Social situations weren’t comfortable for him, either. “I didn't want to see anybody,” he recalled. “The thought of being in a closed environment with a lot of people, having to share things, and being ‘on display’ was something I didn't want.”
Eventually, Wyatt grew tired of living in the past, and discovered that other opportunities did exist. When the VA offered him an entry-level job in 2005 in its new information technology program for veterans, he jumped on it and moved back to Washington.
Once there, he testified before the Senate Veterans’ Affairs Committee, encouraging the expansion of service member assistance programs like the VA's. “My separation from the Army was made a lot smoother than expected because of these people who truly cared and [were] willing to take a chance on a busted soldier,” he told committee members.
After a few years working for the VA, Wyatt applied for the agency's internship to work as a program manager in a prostheses clinic. There, he knew he could make a difference.

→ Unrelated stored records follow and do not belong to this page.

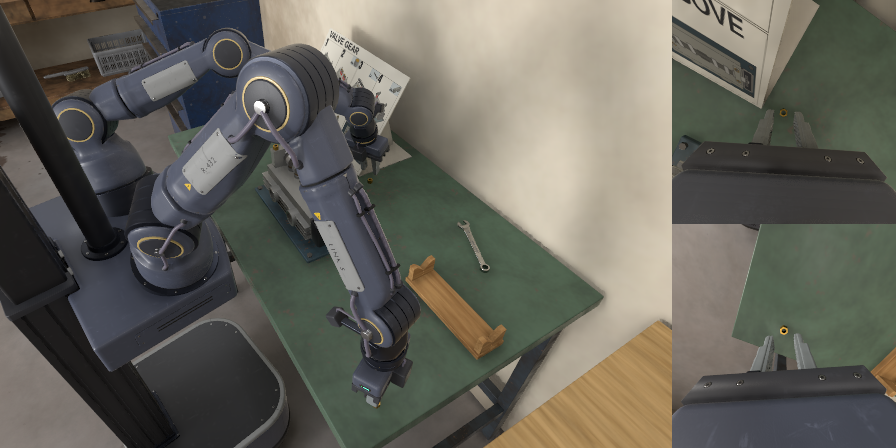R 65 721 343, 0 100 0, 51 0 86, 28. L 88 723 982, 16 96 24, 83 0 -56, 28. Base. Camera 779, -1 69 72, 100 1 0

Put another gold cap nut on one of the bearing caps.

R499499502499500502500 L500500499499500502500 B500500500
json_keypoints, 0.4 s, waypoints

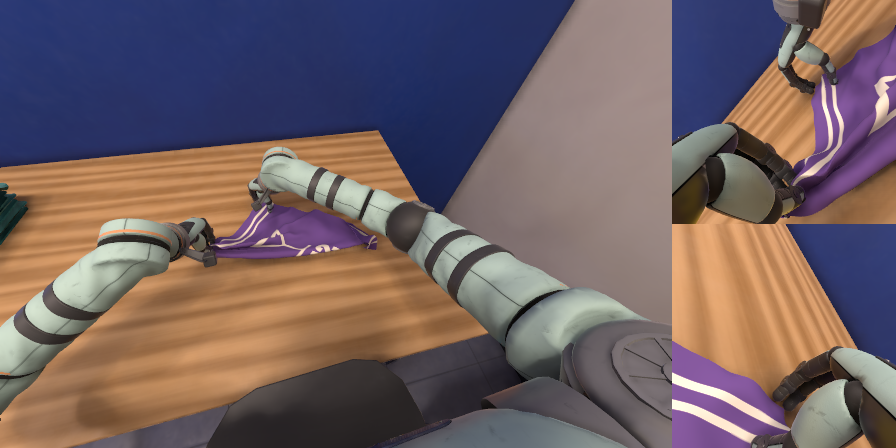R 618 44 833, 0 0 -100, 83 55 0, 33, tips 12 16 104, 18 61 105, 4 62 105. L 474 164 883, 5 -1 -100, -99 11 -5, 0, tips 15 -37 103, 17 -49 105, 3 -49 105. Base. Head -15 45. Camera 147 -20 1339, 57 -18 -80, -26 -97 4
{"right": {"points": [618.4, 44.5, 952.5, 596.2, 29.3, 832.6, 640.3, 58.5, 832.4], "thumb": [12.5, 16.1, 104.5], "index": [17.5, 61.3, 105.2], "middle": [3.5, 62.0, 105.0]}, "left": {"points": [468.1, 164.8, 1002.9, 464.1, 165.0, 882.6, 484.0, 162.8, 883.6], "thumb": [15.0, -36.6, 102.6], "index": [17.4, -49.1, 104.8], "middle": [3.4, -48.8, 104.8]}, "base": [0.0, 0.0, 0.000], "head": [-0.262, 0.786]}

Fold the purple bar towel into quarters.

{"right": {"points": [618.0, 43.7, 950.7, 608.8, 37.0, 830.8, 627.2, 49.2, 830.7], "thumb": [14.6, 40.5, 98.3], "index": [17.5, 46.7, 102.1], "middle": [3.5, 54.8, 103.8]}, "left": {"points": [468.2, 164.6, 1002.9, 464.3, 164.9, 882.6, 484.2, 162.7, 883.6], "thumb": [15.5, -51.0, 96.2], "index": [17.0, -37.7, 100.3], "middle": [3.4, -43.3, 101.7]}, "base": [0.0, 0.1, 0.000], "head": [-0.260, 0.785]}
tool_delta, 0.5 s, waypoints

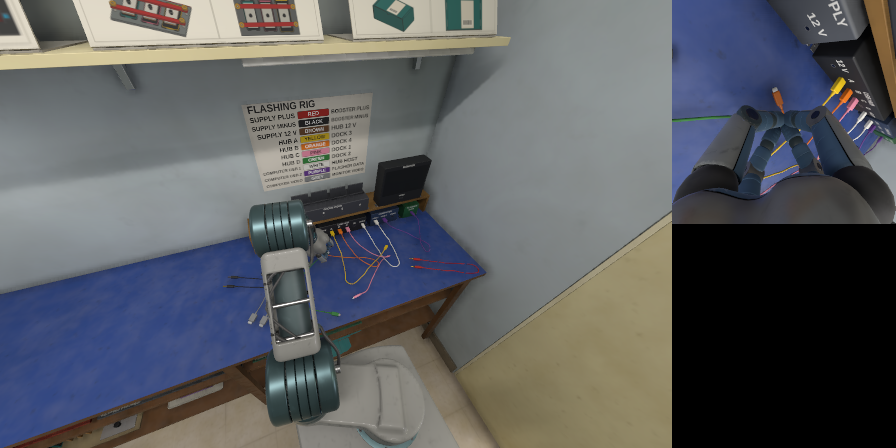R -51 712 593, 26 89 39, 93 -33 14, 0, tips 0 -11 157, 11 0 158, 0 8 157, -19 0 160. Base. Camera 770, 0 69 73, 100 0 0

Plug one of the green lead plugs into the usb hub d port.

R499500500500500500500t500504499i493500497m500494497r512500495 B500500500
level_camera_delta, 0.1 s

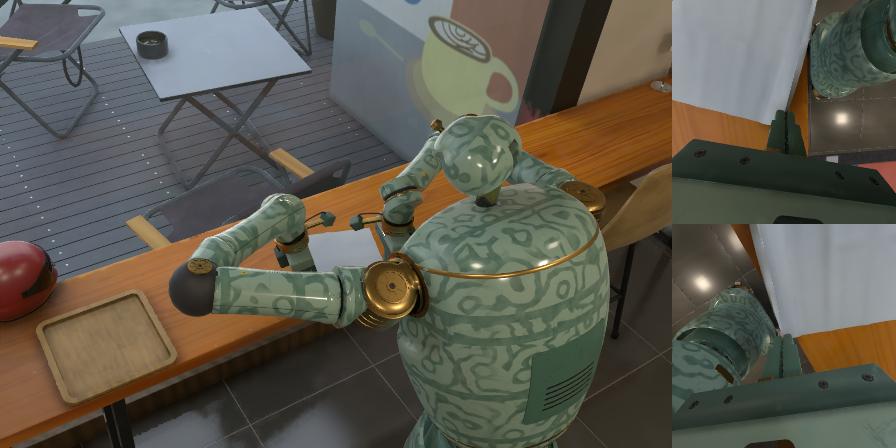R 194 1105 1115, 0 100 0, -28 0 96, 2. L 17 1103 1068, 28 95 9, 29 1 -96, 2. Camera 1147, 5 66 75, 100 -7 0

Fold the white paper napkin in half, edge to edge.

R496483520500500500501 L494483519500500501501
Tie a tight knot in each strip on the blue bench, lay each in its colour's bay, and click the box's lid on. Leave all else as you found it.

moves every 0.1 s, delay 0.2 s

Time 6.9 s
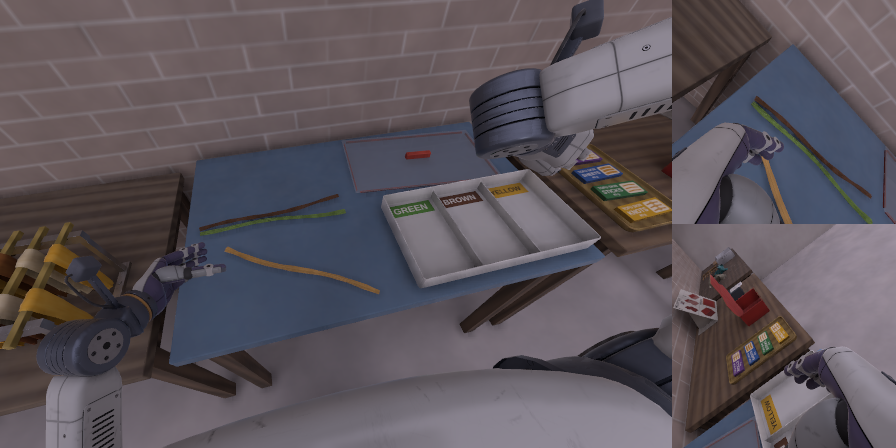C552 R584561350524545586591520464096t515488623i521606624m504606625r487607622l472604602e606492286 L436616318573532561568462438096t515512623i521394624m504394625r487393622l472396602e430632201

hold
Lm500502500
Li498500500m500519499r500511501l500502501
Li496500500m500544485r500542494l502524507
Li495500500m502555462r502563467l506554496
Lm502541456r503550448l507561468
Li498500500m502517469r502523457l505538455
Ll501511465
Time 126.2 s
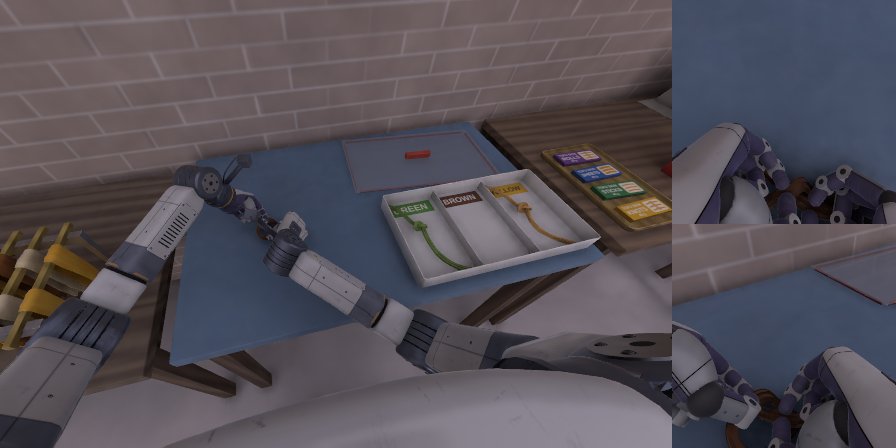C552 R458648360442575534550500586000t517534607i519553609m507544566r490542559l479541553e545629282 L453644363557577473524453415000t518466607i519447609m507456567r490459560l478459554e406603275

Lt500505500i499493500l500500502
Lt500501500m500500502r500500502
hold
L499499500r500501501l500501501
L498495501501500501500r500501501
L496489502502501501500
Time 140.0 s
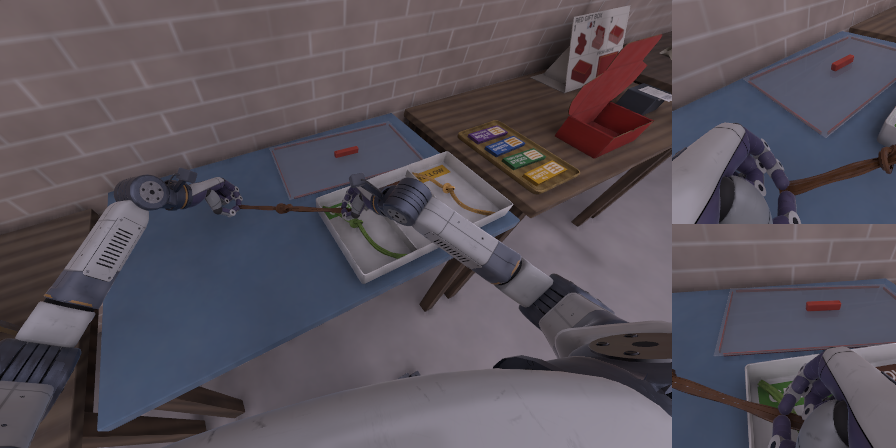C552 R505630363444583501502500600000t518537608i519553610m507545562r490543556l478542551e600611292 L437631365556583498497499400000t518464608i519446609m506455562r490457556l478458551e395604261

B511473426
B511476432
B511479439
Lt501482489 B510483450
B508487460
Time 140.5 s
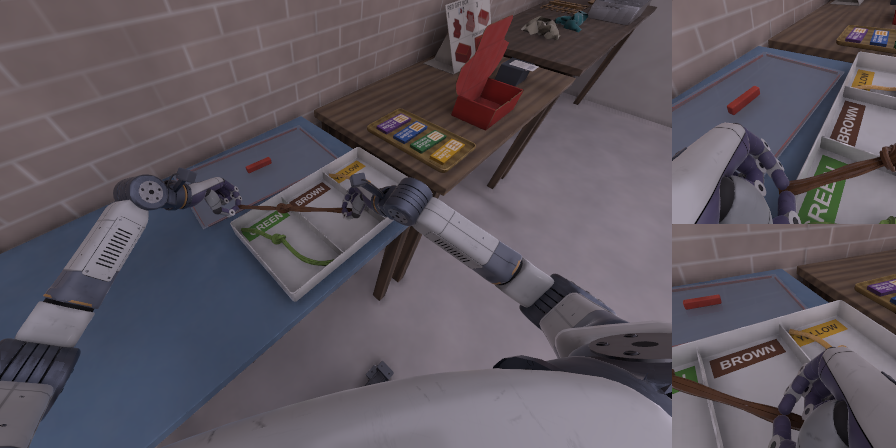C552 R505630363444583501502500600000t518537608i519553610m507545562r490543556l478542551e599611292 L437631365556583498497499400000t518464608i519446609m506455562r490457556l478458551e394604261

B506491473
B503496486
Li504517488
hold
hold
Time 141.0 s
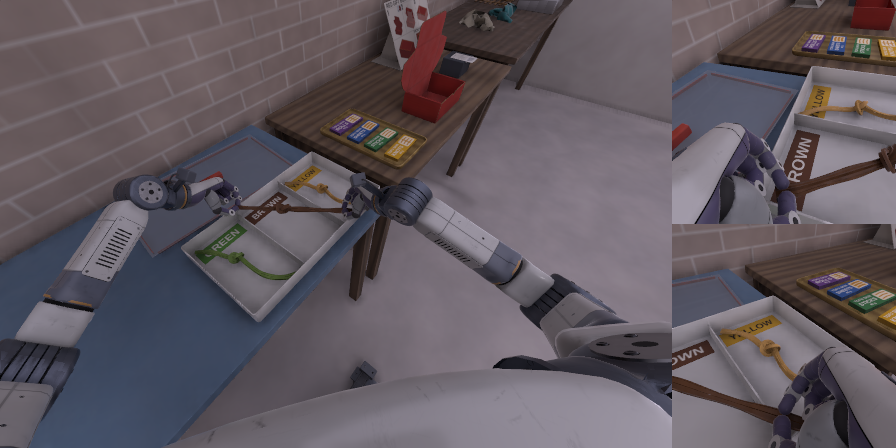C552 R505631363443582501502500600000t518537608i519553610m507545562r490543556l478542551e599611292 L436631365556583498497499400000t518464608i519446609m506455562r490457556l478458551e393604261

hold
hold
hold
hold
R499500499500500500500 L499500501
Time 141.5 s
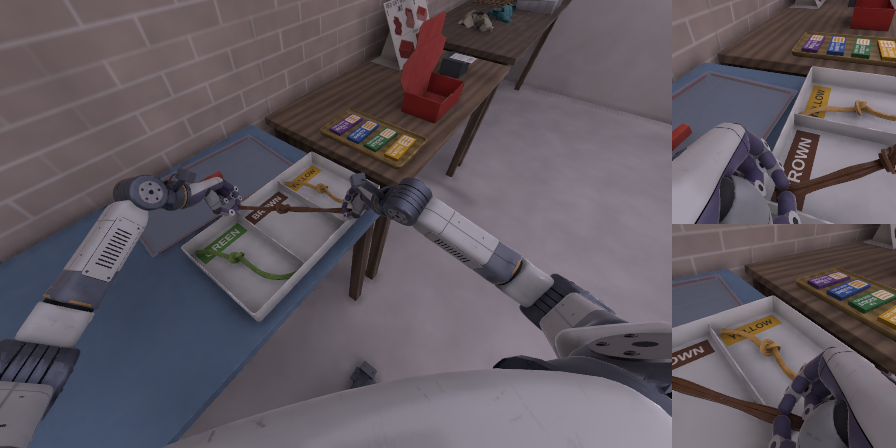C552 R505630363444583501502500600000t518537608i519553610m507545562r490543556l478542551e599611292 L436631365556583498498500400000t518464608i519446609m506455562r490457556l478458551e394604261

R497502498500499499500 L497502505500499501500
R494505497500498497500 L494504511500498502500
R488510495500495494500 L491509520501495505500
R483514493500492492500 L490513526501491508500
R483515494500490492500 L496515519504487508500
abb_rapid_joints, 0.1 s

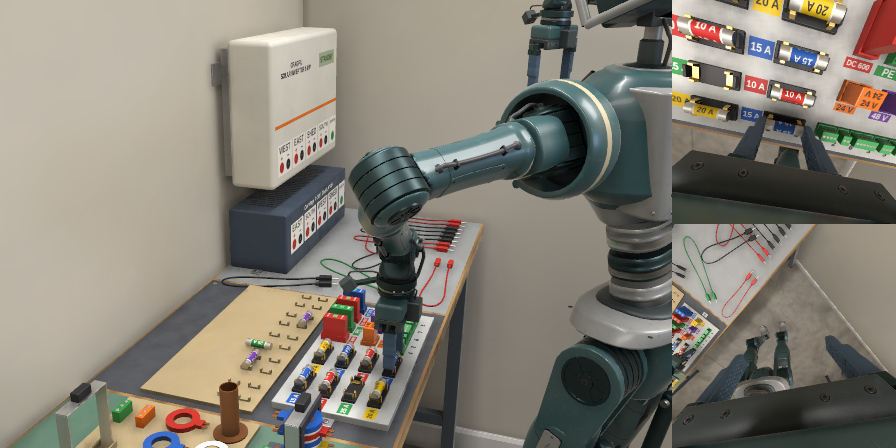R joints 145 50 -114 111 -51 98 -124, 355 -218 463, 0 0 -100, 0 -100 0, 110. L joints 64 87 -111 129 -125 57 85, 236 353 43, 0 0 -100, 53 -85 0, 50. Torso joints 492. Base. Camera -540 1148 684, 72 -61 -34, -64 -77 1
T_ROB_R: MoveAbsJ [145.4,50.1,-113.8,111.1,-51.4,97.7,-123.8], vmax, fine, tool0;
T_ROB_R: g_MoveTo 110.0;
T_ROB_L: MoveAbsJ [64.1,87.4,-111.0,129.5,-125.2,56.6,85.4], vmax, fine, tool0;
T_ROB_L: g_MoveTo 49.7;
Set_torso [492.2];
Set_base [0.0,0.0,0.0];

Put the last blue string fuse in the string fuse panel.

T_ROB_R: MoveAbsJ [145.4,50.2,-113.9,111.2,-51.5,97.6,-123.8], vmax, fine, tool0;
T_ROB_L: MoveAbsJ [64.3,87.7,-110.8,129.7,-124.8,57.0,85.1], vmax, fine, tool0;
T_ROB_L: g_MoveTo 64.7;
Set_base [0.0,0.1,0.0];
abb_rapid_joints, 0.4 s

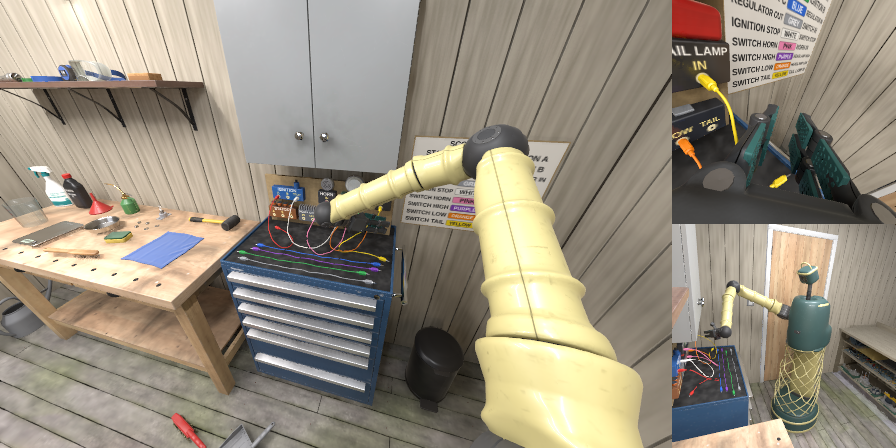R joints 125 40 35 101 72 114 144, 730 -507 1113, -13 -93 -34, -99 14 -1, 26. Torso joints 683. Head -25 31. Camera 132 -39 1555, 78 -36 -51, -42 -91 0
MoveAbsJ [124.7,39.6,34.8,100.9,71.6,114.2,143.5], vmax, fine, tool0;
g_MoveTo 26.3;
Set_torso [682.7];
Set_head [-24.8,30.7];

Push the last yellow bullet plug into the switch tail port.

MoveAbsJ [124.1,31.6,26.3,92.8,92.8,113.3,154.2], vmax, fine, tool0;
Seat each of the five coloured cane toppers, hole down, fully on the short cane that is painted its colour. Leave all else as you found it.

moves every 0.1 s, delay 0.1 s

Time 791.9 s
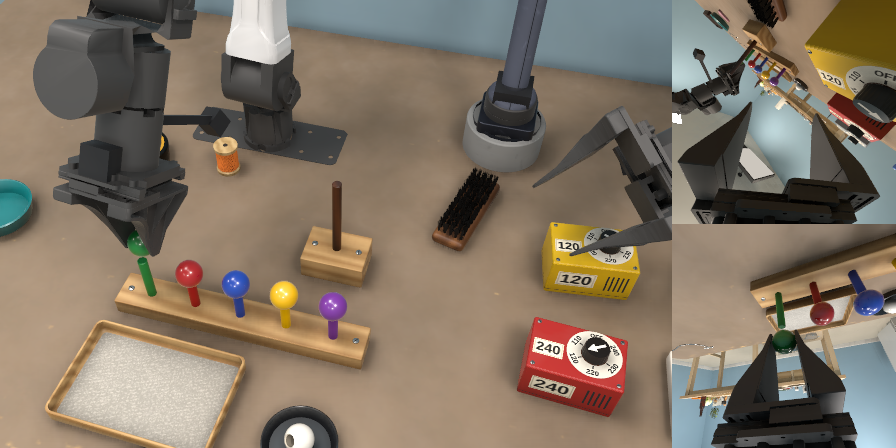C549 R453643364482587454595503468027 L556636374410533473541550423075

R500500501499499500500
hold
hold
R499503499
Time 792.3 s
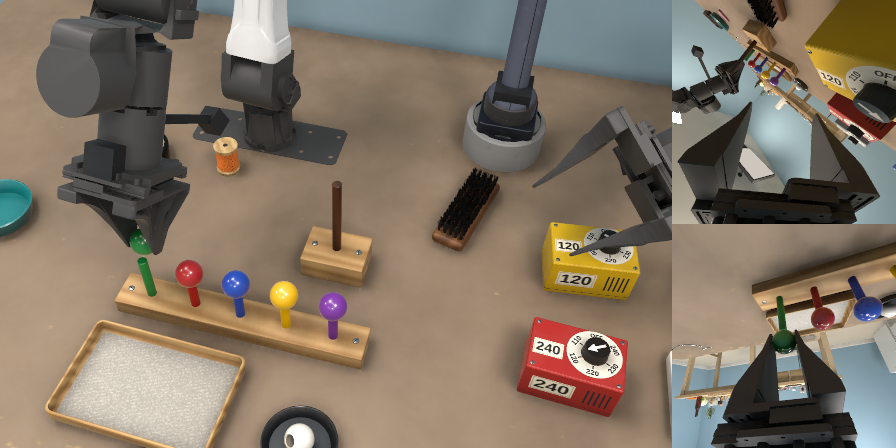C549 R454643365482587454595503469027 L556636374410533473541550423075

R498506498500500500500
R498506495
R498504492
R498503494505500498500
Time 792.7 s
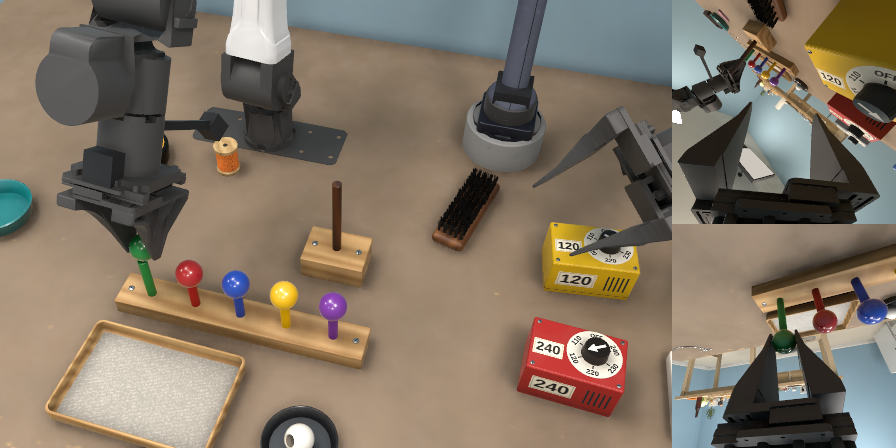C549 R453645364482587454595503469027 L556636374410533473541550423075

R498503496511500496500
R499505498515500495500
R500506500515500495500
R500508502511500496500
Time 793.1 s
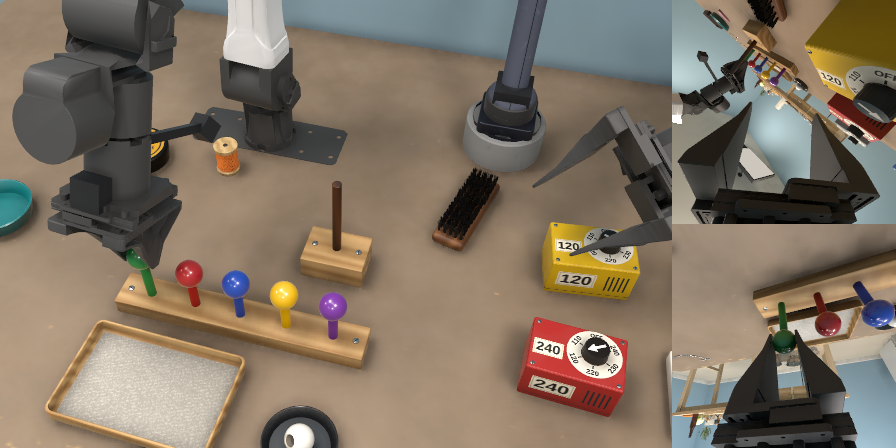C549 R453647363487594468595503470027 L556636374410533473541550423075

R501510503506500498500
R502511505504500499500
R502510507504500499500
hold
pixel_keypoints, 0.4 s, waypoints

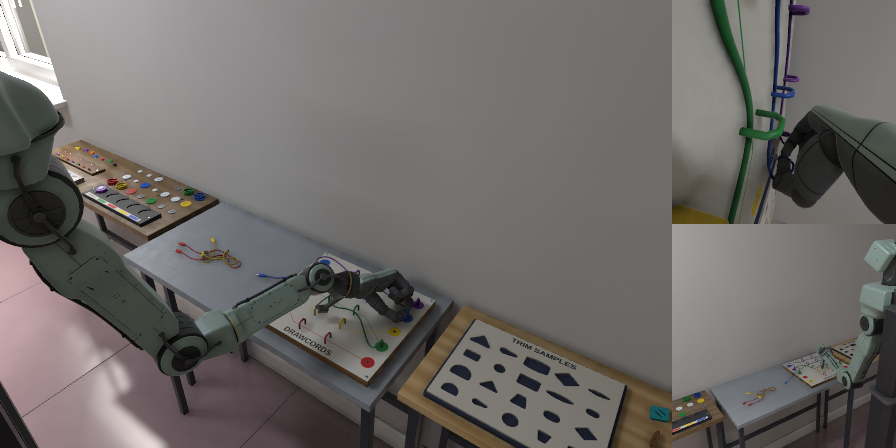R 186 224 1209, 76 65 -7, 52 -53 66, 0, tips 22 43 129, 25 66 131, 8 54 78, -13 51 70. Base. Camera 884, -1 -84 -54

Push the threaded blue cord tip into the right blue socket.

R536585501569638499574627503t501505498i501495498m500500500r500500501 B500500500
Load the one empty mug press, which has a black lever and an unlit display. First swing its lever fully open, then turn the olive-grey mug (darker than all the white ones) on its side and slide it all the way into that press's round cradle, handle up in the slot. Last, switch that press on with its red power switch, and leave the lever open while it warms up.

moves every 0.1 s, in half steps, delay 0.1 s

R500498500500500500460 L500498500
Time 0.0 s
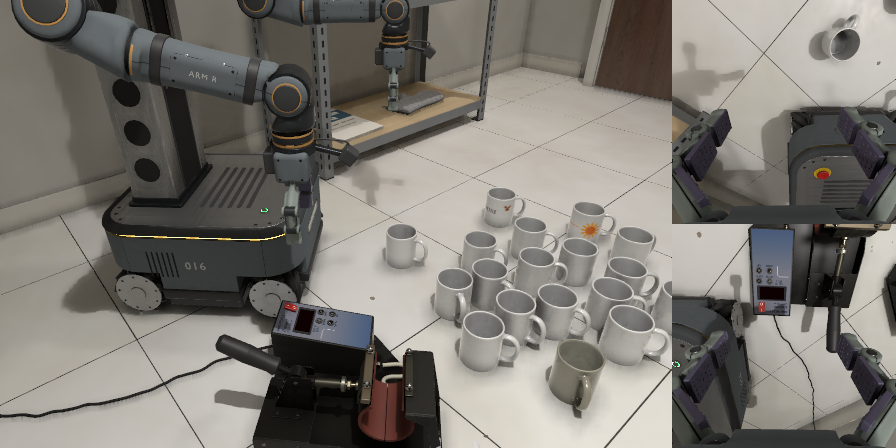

“I saw an opportunity where I could maybe go above and beyond in that arena, because of what I’d been through,” he said. “It seemed like a perfect fit and too good to pass up.”
Now on the job three years at San Diego’s VA hospital, Wyatt said he’s recaptured much of the camaraderie he enjoyed in the Army as he bonds with new patients beginning the same journey he started seven years ago.
“It still brings up a lot of emotion to see them because I know what they're going through,” he said.
He shuns the suggestion that he’s an inspiration to new prosthetics patients, but said he hopes they can benefit from his experience.
“There’s only a limited amount of what you can say or do for them, so you feel a little helpless,” he said. “But I hope they take something away from it.”
Wyatt says he’s fortunate to have a job he looks forward to every day. Today he feels he's reached a place in his life where the term “wounded warrior" doesn’t define him anymore.
When he reflects back on all that’s happened over the past seven years, it's a lot to digest, he said. “And it's a good feeling."
His journey back to the "real world," Wyatt said, wasn't without help.
“I’ve been given every opportunity to succeed, so it’s not only on my shoulders,” he said. “It’s a testament to the people of this country and the VA. Look at what they’ve given me -- it’s unbelievable.”